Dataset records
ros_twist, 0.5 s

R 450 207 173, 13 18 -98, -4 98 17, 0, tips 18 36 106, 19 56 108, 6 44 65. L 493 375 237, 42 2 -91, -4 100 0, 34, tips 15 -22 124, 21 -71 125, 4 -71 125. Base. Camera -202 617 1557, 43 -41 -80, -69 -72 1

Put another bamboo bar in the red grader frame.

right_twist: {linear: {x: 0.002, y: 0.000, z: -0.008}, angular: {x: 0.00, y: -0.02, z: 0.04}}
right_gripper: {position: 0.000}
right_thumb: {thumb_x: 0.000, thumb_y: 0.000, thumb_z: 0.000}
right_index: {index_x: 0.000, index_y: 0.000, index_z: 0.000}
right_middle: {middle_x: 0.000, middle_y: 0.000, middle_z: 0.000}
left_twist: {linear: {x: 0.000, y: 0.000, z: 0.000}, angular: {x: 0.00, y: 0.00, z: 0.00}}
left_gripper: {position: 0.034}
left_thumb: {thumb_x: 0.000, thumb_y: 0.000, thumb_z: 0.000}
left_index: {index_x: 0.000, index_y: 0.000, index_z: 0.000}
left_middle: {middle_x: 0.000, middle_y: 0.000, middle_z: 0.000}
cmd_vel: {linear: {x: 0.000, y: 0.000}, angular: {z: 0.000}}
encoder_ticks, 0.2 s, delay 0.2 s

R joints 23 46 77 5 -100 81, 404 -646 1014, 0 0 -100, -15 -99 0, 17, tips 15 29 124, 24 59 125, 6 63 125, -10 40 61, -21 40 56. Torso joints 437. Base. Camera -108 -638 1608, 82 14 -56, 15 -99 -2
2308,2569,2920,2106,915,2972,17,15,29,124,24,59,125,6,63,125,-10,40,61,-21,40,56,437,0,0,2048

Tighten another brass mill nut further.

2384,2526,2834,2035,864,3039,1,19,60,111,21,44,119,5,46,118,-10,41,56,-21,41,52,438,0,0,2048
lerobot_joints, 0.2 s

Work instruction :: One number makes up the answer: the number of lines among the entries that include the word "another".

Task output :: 2